Casado, 30 anos, quatro filhos,
morador da zona rural de Caruaru
(PE), esse Severino participou de
uma invasão de terra em 2002. Desiludiu-se. Hoje tem um boi e três
vacas e recebe R$ 78 do governo.
Completa a renda com bicos. Tem
mês, ele diz, "que o dinheirinho do
bico nem pareia com o do cartão".
Personagem de reportagem publicada ontem pela Folha, Severino
exemplifica como Lula vem desidratando os movimentos sem-terra. Dados oficiais mostram que caiu
muito o número de famílias que invadiram terras no primeiro mandato (redução de 32% entre 2003 e
2006) e despencou o número de famílias acampadas -eram 59 mil
em 2003, restaram 10 mil em 2006.
É claro que o Bolsa Família, sozinho, não explica a desmobilização
no campo. Mas não há dúvida de
que a rede de assistencialismo patrocinada por este governo criou
uma espécie de Estado de Mal-Estar Social, capaz de gerenciar a miséria e esvaziar a base humana manobrável pelo MST.

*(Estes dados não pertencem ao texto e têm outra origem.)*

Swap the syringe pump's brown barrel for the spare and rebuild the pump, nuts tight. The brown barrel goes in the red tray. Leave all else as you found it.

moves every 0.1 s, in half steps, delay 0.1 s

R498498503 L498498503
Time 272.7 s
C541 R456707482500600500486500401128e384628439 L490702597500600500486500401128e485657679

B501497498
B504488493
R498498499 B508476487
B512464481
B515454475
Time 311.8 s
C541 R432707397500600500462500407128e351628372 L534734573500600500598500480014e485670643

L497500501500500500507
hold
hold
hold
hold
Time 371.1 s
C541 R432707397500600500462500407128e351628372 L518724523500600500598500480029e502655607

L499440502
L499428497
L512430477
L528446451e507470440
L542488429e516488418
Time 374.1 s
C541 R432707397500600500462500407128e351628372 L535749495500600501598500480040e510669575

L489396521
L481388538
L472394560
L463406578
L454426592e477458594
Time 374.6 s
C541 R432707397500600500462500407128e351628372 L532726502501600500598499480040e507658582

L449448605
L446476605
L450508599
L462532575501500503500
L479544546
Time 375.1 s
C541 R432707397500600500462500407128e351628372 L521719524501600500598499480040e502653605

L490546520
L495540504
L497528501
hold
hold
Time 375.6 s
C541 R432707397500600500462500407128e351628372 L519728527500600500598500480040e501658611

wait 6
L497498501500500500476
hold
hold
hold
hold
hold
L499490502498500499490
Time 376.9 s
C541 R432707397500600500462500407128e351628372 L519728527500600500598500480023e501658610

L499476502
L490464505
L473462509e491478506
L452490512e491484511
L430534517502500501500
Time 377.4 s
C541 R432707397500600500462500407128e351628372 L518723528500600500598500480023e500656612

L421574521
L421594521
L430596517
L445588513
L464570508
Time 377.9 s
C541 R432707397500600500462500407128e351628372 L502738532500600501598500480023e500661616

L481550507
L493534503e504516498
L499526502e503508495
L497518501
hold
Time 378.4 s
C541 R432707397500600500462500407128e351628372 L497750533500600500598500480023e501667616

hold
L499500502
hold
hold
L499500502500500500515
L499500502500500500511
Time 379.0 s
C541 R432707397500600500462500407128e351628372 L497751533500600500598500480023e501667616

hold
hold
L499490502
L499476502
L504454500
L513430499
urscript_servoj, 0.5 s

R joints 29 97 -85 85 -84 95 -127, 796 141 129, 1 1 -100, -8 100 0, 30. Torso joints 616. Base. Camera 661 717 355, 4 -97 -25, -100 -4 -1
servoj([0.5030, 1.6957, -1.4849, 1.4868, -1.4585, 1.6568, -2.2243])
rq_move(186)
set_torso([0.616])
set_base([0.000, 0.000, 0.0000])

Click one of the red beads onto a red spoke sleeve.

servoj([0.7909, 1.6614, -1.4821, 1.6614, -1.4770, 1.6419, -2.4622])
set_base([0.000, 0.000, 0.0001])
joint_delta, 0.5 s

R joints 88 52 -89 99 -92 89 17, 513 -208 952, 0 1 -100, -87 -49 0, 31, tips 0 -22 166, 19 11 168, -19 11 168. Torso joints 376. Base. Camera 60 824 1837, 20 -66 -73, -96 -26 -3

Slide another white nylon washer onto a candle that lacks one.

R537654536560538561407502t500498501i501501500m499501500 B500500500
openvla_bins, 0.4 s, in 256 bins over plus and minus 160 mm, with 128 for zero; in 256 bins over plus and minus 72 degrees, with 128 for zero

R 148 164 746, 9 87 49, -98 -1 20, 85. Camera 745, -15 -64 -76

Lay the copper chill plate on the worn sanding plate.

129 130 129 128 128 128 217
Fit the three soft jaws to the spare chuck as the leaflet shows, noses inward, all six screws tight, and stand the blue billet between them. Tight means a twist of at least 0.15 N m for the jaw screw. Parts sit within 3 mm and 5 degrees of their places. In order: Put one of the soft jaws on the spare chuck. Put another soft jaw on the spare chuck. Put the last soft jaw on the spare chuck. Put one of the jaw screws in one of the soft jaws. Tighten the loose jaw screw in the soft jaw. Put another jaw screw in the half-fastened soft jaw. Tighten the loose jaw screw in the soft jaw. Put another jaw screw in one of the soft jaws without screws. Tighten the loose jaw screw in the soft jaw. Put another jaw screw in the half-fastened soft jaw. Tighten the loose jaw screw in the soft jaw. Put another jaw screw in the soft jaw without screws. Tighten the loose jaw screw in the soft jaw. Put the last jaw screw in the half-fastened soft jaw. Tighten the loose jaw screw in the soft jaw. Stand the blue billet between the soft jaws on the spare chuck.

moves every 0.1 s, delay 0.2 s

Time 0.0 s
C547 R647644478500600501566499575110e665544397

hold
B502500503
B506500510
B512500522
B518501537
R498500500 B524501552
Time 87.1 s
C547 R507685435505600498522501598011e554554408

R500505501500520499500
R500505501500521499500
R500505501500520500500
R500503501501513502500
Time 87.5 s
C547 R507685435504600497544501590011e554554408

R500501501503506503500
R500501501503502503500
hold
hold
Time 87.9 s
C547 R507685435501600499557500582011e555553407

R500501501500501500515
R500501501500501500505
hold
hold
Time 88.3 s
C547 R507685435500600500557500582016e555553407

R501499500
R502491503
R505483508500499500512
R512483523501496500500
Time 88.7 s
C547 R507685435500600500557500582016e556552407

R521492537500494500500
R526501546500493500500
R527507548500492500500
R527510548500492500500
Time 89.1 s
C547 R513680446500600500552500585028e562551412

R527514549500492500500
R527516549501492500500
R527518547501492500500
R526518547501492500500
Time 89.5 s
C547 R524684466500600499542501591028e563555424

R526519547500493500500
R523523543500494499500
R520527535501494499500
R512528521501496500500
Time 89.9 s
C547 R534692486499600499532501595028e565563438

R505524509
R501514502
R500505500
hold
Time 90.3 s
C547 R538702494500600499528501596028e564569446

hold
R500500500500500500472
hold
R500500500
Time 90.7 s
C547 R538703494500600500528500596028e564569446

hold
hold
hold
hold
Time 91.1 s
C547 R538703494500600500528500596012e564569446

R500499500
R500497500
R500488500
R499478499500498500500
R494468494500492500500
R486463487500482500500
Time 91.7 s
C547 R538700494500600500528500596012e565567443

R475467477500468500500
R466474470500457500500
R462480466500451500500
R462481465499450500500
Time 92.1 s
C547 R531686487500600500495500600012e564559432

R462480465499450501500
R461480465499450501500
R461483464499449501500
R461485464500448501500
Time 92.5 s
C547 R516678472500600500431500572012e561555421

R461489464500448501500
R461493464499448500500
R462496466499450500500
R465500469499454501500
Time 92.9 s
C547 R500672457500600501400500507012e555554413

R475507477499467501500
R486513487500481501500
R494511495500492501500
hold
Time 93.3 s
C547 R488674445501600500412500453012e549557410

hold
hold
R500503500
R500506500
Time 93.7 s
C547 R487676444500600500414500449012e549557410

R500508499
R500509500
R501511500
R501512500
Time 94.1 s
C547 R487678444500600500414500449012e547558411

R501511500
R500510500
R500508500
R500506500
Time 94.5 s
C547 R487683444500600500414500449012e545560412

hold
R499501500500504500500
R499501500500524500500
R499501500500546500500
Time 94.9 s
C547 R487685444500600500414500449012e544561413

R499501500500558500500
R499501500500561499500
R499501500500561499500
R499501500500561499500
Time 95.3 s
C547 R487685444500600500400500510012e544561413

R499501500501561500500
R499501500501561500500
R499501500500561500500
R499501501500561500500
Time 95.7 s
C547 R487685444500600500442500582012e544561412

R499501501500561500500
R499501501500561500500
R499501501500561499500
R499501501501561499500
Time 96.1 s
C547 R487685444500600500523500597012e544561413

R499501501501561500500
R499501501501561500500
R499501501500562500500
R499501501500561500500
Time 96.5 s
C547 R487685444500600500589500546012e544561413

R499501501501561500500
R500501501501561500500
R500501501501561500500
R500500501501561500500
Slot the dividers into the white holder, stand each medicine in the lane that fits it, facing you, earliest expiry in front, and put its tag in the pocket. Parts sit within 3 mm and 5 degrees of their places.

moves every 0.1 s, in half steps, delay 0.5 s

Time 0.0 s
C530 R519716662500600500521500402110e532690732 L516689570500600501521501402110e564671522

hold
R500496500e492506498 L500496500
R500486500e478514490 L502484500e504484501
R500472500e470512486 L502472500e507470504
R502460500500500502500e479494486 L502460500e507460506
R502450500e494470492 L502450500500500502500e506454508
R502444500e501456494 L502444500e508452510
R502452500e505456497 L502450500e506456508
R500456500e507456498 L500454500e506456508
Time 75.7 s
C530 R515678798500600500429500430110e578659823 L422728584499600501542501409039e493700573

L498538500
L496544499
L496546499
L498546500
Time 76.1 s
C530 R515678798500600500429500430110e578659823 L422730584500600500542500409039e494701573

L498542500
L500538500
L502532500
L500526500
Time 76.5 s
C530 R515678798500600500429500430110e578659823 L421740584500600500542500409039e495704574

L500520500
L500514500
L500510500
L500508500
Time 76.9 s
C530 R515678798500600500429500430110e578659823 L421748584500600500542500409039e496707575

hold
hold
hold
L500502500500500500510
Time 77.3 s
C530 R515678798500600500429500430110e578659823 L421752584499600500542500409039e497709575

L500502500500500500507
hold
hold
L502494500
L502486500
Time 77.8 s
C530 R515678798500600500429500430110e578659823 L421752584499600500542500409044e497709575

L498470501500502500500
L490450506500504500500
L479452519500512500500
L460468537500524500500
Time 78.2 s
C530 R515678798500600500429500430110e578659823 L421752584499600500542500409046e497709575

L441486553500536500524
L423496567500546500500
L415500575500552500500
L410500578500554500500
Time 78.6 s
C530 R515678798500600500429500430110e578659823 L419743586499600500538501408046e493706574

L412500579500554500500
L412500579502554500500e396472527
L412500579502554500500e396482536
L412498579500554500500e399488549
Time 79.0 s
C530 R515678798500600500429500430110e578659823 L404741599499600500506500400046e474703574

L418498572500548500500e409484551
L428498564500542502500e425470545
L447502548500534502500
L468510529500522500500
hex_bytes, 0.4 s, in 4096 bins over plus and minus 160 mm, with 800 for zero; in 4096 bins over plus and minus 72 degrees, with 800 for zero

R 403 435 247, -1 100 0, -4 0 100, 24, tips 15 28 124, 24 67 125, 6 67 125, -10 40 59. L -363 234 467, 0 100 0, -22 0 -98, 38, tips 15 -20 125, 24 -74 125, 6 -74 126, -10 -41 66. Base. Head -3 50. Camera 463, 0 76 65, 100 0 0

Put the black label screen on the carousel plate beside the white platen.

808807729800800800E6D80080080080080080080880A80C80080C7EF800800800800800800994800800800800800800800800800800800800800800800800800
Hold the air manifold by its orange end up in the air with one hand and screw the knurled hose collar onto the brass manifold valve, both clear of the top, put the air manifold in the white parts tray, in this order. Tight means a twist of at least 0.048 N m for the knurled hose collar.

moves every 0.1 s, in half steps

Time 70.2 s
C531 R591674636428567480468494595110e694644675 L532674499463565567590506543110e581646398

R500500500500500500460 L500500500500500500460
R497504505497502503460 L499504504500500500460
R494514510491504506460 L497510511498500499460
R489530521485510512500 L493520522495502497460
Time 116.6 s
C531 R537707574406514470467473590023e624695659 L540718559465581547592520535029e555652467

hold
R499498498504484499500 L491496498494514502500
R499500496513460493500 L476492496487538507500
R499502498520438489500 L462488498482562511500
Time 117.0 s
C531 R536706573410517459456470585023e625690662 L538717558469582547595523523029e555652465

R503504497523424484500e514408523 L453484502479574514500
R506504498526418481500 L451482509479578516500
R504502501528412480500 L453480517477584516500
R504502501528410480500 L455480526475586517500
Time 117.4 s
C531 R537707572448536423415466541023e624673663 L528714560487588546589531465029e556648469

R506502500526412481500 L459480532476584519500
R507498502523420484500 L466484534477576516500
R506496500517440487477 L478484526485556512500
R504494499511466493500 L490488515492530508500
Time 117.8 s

Além disso, ao contrário de FHC,
que lidou com a hostilidade dos
sem-terra, Lula estabeleceu com
eles um convívio menos tenso, ainda que ambíguo, baseado na cooptação e na maior tolerância. Sua política, uma espécie de abraço de urso, é muito mais eficaz para sufocar
a rebeldia potencial do movimento.
Sabemos que a utopia dos dirigentes do MST é autoritária e regressiva. Mas não é por causa dela
que o campo brasileiro segue sendo
um território selvagem. Talvez a
hora histórica da reforma agrária
tenha passado. O que não reduz a
importância dos sem-terra, cujo
papel civilizatório reside no enfrentamento dos desmandos da
nossa lavoura, embora moderna,
ainda tão arcaica.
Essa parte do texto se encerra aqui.